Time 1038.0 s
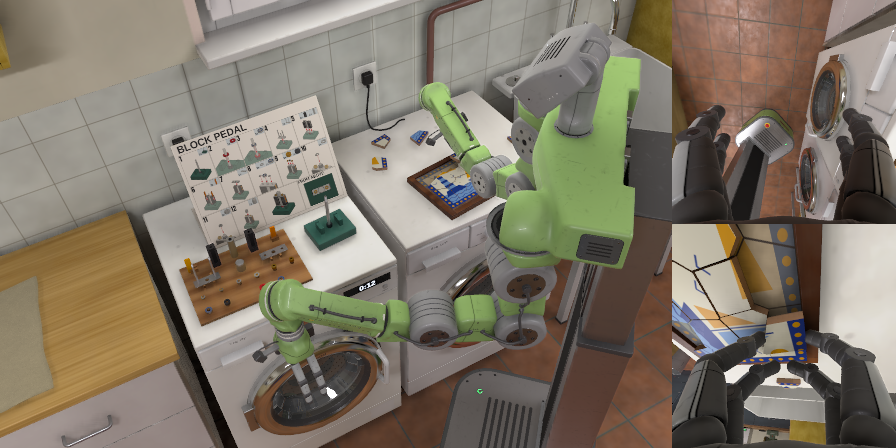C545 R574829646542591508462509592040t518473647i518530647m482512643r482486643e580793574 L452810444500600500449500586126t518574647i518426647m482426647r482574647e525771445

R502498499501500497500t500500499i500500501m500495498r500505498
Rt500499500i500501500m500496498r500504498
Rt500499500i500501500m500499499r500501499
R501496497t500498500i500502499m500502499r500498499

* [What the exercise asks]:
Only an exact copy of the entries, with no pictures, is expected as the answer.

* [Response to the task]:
Time 1038.0 s
C545 R574829646542591508462509592040t518473647i518530647m482512643r482486643e580793574 L452810444500600500449500586126t518574647i518426647m482426647r482574647e525771445

R502498499501500497500t500500499i500500501m500495498r500505498
Rt500499500i500501500m500496498r500504498
Rt500499500i500501500m500499499r500501499
R501496497t500498500i500502499m500502499r500498499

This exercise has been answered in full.